The utilization of Public Satisfaction Survey (SKM) data has not been optimal, highlighting the need for an effective classification method to determine the level of public satisfaction. This study aims to classify satisfaction levels using the 2024 SKM data from the Regional Civil Service and Training Agency (BKPPD) of Grobogan Regency, employing Naive Bayes and Support Vector Machine (SVM) algorithms. This quantitative research uses nine service elements rated on a scale of 1 to 4 as features, with satisfaction level as the target variable.
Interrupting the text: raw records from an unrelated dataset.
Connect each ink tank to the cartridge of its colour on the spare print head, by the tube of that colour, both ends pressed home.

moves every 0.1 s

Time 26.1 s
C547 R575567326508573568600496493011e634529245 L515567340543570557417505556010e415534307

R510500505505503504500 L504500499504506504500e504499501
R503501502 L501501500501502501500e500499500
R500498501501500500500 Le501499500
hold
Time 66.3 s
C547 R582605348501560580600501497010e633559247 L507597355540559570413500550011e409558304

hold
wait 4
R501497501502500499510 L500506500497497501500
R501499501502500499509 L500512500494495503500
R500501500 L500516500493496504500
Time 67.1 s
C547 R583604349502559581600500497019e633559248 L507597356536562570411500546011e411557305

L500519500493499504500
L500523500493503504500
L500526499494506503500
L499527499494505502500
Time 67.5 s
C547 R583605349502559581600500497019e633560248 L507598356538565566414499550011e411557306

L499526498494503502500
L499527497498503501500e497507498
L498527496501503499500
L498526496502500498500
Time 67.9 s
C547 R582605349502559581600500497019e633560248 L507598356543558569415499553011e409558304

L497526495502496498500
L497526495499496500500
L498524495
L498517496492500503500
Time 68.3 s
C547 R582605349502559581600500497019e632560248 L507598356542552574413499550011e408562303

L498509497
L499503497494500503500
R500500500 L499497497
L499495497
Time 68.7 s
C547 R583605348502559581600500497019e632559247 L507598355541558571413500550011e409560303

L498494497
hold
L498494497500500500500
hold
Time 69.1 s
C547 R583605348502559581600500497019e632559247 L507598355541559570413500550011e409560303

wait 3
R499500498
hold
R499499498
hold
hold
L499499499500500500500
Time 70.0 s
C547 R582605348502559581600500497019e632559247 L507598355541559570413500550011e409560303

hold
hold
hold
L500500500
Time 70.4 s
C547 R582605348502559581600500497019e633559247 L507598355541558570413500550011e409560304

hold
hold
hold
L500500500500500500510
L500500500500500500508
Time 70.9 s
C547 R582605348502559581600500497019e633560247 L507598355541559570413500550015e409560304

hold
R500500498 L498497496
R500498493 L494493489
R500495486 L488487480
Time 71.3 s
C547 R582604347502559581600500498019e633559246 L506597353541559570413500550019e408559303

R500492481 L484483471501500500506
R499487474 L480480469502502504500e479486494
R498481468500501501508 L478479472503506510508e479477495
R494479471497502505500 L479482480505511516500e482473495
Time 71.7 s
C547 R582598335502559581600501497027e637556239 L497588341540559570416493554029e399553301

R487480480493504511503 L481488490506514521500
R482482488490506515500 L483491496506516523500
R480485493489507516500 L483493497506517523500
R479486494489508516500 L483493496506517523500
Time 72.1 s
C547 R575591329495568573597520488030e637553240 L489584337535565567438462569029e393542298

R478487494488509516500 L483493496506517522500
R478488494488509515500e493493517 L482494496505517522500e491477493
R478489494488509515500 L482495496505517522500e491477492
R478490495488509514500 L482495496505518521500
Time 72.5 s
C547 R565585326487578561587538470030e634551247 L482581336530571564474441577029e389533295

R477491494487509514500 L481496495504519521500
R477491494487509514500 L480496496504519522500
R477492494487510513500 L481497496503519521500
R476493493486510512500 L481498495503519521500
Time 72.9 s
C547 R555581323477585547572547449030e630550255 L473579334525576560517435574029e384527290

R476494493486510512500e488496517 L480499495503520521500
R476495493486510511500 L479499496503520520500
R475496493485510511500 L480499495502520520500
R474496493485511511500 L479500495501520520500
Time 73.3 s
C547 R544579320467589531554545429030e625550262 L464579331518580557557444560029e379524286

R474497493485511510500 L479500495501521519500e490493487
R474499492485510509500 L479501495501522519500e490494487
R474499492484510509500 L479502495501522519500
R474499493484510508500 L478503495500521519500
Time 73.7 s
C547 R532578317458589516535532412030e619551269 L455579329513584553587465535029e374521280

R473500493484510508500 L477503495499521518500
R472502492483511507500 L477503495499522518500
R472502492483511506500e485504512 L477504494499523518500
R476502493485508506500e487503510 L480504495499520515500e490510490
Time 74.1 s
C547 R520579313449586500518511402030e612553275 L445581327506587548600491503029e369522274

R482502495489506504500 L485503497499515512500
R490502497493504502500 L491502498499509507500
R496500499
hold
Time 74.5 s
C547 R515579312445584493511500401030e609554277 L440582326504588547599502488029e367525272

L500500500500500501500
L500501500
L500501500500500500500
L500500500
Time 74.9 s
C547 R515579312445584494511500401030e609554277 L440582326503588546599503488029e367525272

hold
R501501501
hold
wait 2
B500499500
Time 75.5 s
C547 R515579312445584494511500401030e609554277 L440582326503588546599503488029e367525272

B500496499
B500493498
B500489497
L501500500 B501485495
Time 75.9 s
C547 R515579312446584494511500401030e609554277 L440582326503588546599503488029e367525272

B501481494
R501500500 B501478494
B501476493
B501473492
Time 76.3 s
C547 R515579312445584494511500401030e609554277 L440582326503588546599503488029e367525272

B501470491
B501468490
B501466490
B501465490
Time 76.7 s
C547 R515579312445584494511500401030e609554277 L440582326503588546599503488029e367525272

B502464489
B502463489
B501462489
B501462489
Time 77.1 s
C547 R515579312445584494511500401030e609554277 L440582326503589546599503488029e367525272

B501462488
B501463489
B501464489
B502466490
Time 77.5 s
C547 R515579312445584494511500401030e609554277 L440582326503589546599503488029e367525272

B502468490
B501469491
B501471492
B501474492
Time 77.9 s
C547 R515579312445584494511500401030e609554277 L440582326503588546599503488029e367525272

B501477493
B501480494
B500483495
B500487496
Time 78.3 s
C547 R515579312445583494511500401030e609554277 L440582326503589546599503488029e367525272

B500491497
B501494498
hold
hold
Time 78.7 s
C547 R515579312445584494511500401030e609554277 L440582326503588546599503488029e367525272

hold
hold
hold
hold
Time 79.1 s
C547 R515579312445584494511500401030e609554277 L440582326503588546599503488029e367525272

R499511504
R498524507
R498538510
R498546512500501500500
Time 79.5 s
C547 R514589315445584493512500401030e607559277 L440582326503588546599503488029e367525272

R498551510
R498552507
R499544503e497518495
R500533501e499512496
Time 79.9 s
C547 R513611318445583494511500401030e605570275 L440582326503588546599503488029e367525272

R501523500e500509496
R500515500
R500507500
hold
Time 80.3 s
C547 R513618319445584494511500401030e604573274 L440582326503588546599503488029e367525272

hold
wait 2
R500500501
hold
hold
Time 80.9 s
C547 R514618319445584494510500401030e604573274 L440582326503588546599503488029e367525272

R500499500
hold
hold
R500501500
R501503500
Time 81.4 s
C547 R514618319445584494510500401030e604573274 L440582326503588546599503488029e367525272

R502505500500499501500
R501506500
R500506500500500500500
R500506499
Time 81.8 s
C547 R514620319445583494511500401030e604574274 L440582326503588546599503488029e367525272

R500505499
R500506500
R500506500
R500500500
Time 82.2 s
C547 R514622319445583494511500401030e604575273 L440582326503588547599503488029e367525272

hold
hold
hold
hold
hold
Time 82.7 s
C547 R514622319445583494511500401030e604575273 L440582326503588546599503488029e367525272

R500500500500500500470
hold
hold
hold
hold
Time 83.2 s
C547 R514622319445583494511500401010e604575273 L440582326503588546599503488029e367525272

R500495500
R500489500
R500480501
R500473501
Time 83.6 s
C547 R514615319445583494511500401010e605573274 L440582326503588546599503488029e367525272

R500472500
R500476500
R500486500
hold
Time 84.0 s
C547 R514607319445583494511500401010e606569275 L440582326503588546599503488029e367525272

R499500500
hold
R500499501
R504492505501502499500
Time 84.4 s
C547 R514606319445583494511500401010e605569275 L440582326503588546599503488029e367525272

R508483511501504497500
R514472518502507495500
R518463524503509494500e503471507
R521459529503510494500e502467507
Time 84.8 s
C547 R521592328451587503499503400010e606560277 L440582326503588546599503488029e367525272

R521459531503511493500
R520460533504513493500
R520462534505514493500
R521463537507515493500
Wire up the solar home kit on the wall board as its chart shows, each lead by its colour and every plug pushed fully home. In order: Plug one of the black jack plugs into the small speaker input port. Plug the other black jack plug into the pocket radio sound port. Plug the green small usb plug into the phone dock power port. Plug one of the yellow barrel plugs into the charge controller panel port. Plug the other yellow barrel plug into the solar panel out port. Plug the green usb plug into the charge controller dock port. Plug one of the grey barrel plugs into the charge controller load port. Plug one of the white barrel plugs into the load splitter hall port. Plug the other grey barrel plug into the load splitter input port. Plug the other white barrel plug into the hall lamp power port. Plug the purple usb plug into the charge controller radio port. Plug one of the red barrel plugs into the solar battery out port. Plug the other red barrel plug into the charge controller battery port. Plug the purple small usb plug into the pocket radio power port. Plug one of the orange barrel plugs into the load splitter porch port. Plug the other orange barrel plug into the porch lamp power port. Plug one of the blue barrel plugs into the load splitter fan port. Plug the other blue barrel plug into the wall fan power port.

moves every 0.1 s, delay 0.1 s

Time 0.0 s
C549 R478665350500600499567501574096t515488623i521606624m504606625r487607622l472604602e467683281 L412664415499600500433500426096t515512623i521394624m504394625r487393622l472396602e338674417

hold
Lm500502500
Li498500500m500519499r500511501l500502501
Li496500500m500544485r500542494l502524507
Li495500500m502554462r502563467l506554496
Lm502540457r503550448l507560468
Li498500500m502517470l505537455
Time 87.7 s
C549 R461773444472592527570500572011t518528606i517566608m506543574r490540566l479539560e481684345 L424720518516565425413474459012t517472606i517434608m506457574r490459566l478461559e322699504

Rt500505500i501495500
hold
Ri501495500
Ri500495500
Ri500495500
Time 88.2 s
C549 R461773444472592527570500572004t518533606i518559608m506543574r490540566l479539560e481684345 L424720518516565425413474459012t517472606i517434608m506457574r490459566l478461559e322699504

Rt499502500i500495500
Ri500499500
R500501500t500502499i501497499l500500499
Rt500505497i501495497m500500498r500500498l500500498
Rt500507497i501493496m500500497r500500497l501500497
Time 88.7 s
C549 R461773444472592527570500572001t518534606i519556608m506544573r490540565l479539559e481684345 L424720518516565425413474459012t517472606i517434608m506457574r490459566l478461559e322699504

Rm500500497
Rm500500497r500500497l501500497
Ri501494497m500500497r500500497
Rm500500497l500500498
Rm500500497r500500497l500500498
The dataset consists of 303 entries: 156 “very satisfied,” 115 “satisfied,” and 32 “dissatisfied.” Random oversampling was applied to address class imbalance. Model performance was evaluated using accuracy, precision, recall, and F1-score, both before and after oversampling. Results showed Naive Bayes achieved 96.72% accuracy, while SVM scored 95.08%. After oversampling, SVM accuracy significantly improved to 98.36%, while Naive Bayes slightly decreased to 95.08%. Precision, recall, and F1-scores also demonstrated strong performance across all classes. This study is expected to support the improvement of public service delivery at BKPPD Grobogan and similar institutions.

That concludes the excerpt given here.